Even though numerous characteristics and advantages of the present invention have been set forth in the foregoing description, together with details of the structure and function of the invention, the disclosure is illustrative only. Changes may be made in detail, especially in matters of shape, size and arrangement of parts within the principles of the invention to the full extent indicated by the broad general meaning of the terms in which the appended claims are expressed.

Claims
  • 1. A current and temperature overloading protection device comprising a brace made of a non-conductive material and having a top surface and a bottom surface;a thermal sensing contact made of a thermally conductive material and mounted on the top and bottom surfaces of the brace;an electrically conductive soldering layer, mounted on the thermal sensing contact at a position corresponding to the top surface of the brace;two ports made of an electrically conductive material, mounted on the top and bottom surfaces of the brace and separated from the thermal sensing contact; andtwo resilient elements made of an electrically conductive material and each resilient element having two ends, wherein each resilient element is bent and the ends of the resilient element are mounted on and electronically connected to the soldering layer and a respective one of the ports.

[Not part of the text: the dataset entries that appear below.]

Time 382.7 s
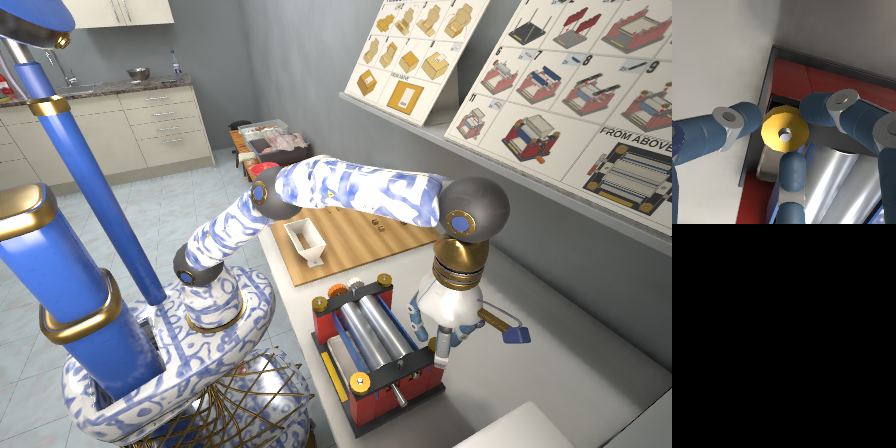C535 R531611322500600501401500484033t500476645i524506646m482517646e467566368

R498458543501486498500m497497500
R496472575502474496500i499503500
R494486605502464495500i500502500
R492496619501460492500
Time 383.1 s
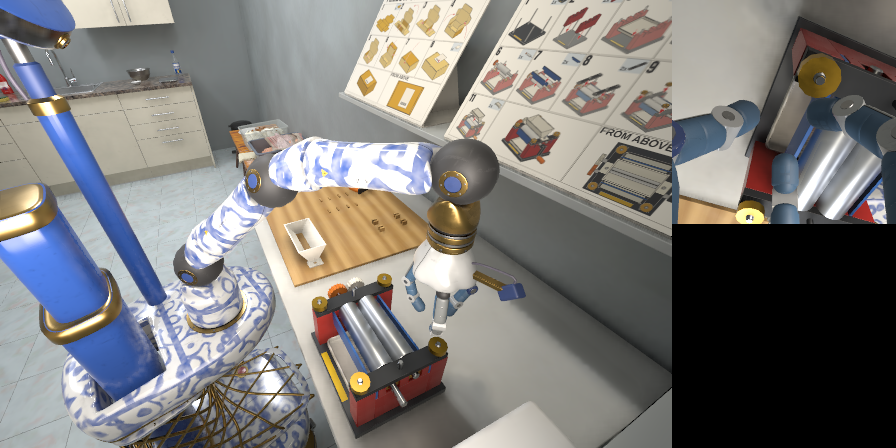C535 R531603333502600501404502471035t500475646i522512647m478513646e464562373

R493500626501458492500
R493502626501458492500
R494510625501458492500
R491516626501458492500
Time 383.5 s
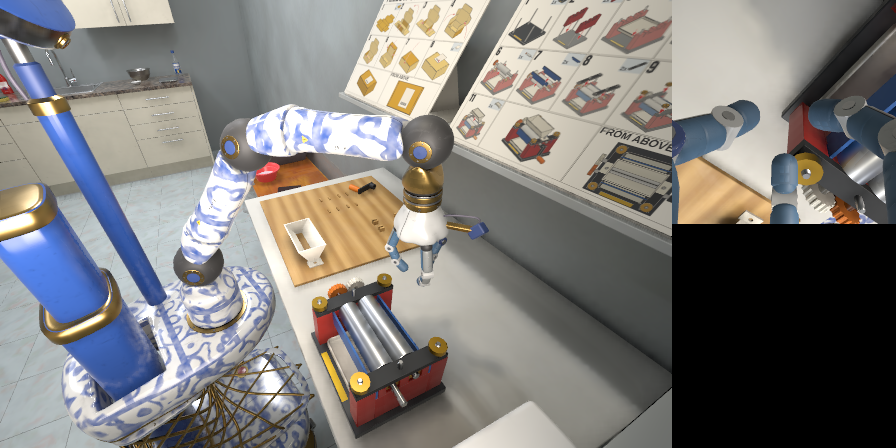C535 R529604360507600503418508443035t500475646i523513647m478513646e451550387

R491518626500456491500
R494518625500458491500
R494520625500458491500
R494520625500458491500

  • 2. The current and temperature overloading protection device as claimed in claim 1 further having a cover made of a non-conductive material, shaped corresponding to the brace and covering the top surface of the brace.
  • 3. The current and temperature overloading protection device as claimed in claim 1, wherein the brace is a printed circuit board, a plastic disc or a ceramic disc.
  • 4. The current and temperature overloading protection device as claimed in claim 2, wherein the brace is a printed circuit board, a plastic disc or a ceramic disc.
  • 5. The current and temperature overloading protection device as claimed in claim 4, wherein the thermal sensing contact is a band-like thermal conductible material that is mounted around the brace and contacts the top and bottom surfaces of the brace.
  • 6. The current and temperature overloading protection device as claimed in claim 4, wherein the soldering layer is made of Tin or Tin-alloy.
  • 7. The current and temperature overloading protection device as claimed in claim 4, wherein the resilient elements are made of stainless steel, copper or copper-alloy.
  • 8. The current and temperature overloading protection device as claimed in claim 6, wherein the resilient elements are made of stainless steel, copper or copper-alloy.